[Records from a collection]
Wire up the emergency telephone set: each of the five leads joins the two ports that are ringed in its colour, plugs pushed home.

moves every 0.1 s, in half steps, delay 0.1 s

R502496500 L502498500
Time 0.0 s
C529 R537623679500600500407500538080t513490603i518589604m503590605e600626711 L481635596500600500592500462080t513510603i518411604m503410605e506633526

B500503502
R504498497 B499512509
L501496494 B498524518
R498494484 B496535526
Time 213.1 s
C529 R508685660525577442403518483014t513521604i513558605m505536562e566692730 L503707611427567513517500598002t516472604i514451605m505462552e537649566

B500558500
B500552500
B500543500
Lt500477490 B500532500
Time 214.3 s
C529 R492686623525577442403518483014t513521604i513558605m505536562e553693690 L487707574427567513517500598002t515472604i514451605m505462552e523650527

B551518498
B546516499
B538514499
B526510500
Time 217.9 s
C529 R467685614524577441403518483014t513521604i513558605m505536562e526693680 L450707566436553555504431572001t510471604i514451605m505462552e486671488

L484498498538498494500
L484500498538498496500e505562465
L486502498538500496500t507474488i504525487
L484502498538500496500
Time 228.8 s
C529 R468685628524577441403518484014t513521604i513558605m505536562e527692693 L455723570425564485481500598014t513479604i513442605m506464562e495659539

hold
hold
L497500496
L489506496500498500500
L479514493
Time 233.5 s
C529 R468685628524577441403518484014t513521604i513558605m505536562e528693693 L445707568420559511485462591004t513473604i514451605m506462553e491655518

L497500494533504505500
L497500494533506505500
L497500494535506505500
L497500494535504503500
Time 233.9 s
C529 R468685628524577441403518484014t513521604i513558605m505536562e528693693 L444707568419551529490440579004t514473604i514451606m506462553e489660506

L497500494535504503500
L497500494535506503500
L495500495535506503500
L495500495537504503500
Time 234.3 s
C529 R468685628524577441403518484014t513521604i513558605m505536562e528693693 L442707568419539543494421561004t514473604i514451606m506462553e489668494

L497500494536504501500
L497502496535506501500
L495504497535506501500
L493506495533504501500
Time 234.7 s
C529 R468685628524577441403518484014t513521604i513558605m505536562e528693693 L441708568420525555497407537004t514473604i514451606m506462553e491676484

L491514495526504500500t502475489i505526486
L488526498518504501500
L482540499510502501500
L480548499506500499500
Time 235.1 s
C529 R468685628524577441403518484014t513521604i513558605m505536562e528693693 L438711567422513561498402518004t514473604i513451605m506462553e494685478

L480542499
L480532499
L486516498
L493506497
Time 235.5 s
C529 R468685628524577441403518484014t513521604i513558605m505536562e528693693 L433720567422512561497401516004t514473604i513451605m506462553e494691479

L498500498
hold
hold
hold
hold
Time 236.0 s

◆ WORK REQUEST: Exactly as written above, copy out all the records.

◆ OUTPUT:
Wire up the emergency telephone set: each of the five leads joins the two ports that are ringed in its colour, plugs pushed home.

moves every 0.1 s, in half steps, delay 0.1 s

R502496500 L502498500
Time 0.0 s
C529 R537623679500600500407500538080t513490603i518589604m503590605e600626711 L481635596500600500592500462080t513510603i518411604m503410605e506633526

B500503502
R504498497 B499512509
L501496494 B498524518
R498494484 B496535526
Time 213.1 s
C529 R508685660525577442403518483014t513521604i513558605m505536562e566692730 L503707611427567513517500598002t516472604i514451605m505462552e537649566

B500558500
B500552500
B500543500
Lt500477490 B500532500
Time 214.3 s
C529 R492686623525577442403518483014t513521604i513558605m505536562e553693690 L487707574427567513517500598002t515472604i514451605m505462552e523650527

B551518498
B546516499
B538514499
B526510500
Time 217.9 s
C529 R467685614524577441403518483014t513521604i513558605m505536562e526693680 L450707566436553555504431572001t510471604i514451605m505462552e486671488

L484498498538498494500
L484500498538498496500e505562465
L486502498538500496500t507474488i504525487
L484502498538500496500
Time 228.8 s
C529 R468685628524577441403518484014t513521604i513558605m505536562e527692693 L455723570425564485481500598014t513479604i513442605m506464562e495659539

hold
hold
L497500496
L489506496500498500500
L479514493
Time 233.5 s
C529 R468685628524577441403518484014t513521604i513558605m505536562e528693693 L445707568420559511485462591004t513473604i514451605m506462553e491655518

L497500494533504505500
L497500494533506505500
L497500494535506505500
L497500494535504503500
Time 233.9 s
C529 R468685628524577441403518484014t513521604i513558605m505536562e528693693 L444707568419551529490440579004t514473604i514451606m506462553e489660506

L497500494535504503500
L497500494535506503500
L495500495535506503500
L495500495537504503500
Time 234.3 s
C529 R468685628524577441403518484014t513521604i513558605m505536562e528693693 L442707568419539543494421561004t514473604i514451606m506462553e489668494

L497500494536504501500
L497502496535506501500
L495504497535506501500
L493506495533504501500
Time 234.7 s
C529 R468685628524577441403518484014t513521604i513558605m505536562e528693693 L441708568420525555497407537004t514473604i514451606m506462553e491676484

L491514495526504500500t502475489i505526486
L488526498518504501500
L482540499510502501500
L480548499506500499500
Time 235.1 s
C529 R468685628524577441403518484014t513521604i513558605m505536562e528693693 L438711567422513561498402518004t514473604i513451605m506462553e494685478

L480542499
L480532499
L486516498
L493506497
Time 235.5 s
C529 R468685628524577441403518484014t513521604i513558605m505536562e528693693 L433720567422512561497401516004t514473604i513451605m506462553e494691479

L498500498
hold
hold
hold
hold
Time 236.0 s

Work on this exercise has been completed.